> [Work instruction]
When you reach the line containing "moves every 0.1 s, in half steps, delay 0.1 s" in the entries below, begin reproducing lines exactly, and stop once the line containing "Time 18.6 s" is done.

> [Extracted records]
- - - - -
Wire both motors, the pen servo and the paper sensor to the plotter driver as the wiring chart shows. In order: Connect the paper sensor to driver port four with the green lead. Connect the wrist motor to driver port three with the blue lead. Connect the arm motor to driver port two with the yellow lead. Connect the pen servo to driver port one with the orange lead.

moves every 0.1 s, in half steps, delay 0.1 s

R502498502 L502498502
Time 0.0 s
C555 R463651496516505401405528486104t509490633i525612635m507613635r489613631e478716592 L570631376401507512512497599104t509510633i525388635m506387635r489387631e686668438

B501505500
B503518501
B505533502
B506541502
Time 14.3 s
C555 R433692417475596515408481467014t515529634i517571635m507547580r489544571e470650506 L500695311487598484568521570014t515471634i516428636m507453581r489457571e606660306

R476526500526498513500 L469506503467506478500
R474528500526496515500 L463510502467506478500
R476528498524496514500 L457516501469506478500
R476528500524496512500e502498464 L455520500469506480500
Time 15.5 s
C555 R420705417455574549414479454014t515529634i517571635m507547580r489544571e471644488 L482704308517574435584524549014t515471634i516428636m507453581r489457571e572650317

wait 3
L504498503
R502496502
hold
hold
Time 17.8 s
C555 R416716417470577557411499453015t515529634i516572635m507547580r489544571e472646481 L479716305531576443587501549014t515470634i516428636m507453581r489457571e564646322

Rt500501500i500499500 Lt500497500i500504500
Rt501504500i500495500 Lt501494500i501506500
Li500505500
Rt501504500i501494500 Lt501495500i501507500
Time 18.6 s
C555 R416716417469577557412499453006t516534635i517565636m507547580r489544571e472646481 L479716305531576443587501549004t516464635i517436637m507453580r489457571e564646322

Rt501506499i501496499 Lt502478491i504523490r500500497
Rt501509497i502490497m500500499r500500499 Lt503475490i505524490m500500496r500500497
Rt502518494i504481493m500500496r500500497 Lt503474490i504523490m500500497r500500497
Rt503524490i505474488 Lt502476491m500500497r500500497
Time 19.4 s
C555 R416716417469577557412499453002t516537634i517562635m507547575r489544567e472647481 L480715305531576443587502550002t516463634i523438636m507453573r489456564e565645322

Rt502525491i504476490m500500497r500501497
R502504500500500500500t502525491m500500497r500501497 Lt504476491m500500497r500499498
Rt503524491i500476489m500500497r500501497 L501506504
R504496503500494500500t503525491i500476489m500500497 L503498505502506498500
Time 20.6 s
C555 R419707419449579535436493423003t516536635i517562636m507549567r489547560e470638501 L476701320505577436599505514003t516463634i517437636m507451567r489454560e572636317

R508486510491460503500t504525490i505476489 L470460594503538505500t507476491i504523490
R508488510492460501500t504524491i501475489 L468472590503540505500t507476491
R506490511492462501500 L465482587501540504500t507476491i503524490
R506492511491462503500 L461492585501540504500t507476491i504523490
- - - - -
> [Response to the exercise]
moves every 0.1 s, in half steps, delay 0.1 s

R502498502 L502498502
Time 0.0 s
C555 R463651496516505401405528486104t509490633i525612635m507613635r489613631e478716592 L570631376401507512512497599104t509510633i525388635m506387635r489387631e686668438

B501505500
B503518501
B505533502
B506541502
Time 14.3 s
C555 R433692417475596515408481467014t515529634i517571635m507547580r489544571e470650506 L500695311487598484568521570014t515471634i516428636m507453581r489457571e606660306

R476526500526498513500 L469506503467506478500
R474528500526496515500 L463510502467506478500
R476528498524496514500 L457516501469506478500
R476528500524496512500e502498464 L455520500469506480500
Time 15.5 s
C555 R420705417455574549414479454014t515529634i517571635m507547580r489544571e471644488 L482704308517574435584524549014t515471634i516428636m507453581r489457571e572650317

wait 3
L504498503
R502496502
hold
hold
Time 17.8 s
C555 R416716417470577557411499453015t515529634i516572635m507547580r489544571e472646481 L479716305531576443587501549014t515470634i516428636m507453581r489457571e564646322

Rt500501500i500499500 Lt500497500i500504500
Rt501504500i500495500 Lt501494500i501506500
Li500505500
Rt501504500i501494500 Lt501495500i501507500
Time 18.6 s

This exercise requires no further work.